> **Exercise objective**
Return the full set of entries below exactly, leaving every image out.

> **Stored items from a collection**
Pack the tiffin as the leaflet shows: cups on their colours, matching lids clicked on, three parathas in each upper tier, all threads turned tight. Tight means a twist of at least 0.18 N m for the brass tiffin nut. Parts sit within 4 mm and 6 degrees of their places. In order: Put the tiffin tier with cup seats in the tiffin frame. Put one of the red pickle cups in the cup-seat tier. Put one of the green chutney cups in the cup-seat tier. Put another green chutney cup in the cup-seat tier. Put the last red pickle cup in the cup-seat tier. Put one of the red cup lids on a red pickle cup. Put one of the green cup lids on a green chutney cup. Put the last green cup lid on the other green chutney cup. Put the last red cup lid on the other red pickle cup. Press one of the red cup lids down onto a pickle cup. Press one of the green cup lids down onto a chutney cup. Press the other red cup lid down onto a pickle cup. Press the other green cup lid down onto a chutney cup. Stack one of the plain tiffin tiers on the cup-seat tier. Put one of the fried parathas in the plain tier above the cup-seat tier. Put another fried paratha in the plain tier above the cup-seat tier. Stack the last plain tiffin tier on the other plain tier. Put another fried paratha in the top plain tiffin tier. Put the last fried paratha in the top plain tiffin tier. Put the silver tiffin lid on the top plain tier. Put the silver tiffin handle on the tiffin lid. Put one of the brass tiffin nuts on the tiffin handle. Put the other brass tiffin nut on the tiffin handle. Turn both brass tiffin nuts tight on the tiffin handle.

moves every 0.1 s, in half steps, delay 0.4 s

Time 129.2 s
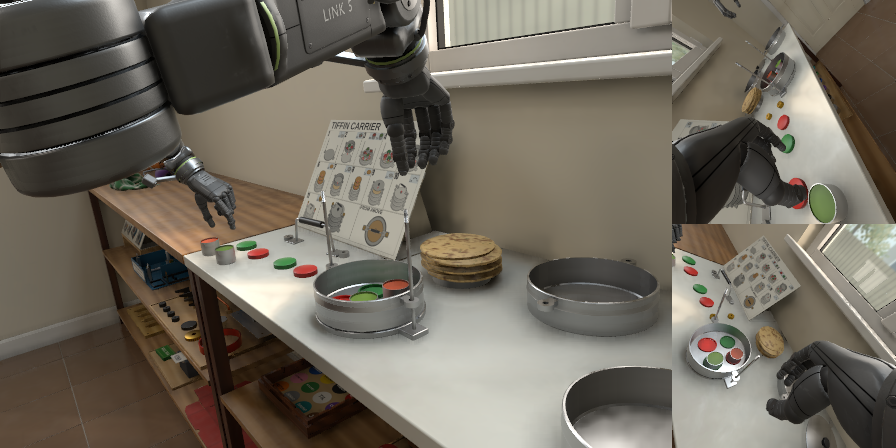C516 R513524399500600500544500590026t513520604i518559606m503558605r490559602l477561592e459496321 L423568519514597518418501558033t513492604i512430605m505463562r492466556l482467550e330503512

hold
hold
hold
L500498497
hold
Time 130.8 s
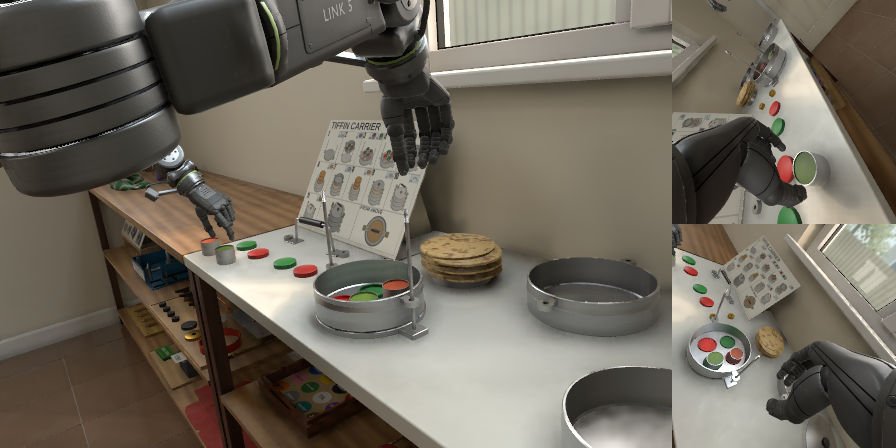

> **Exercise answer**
Pack the tiffin as the leaflet shows: cups on their colours, matching lids clicked on, three parathas in each upper tier, all threads turned tight. Tight means a twist of at least 0.18 N m for the brass tiffin nut. Parts sit within 4 mm and 6 degrees of their places. In order: Put the tiffin tier with cup seats in the tiffin frame. Put one of the red pickle cups in the cup-seat tier. Put one of the green chutney cups in the cup-seat tier. Put another green chutney cup in the cup-seat tier. Put the last red pickle cup in the cup-seat tier. Put one of the red cup lids on a red pickle cup. Put one of the green cup lids on a green chutney cup. Put the last green cup lid on the other green chutney cup. Put the last red cup lid on the other red pickle cup. Press one of the red cup lids down onto a pickle cup. Press one of the green cup lids down onto a chutney cup. Press the other red cup lid down onto a pickle cup. Press the other green cup lid down onto a chutney cup. Stack one of the plain tiffin tiers on the cup-seat tier. Put one of the fried parathas in the plain tier above the cup-seat tier. Put another fried paratha in the plain tier above the cup-seat tier. Stack the last plain tiffin tier on the other plain tier. Put another fried paratha in the top plain tiffin tier. Put the last fried paratha in the top plain tiffin tier. Put the silver tiffin lid on the top plain tier. Put the silver tiffin handle on the tiffin lid. Put one of the brass tiffin nuts on the tiffin handle. Put the other brass tiffin nut on the tiffin handle. Turn both brass tiffin nuts tight on the tiffin handle.

moves every 0.1 s, in half steps, delay 0.4 s

Time 129.2 s
C516 R513524399500600500544500590026t513520604i518559606m503558605r490559602l477561592e459496321 L423568519514597518418501558033t513492604i512430605m505463562r492466556l482467550e330503512

hold
hold
hold
L500498497
hold
Time 130.8 s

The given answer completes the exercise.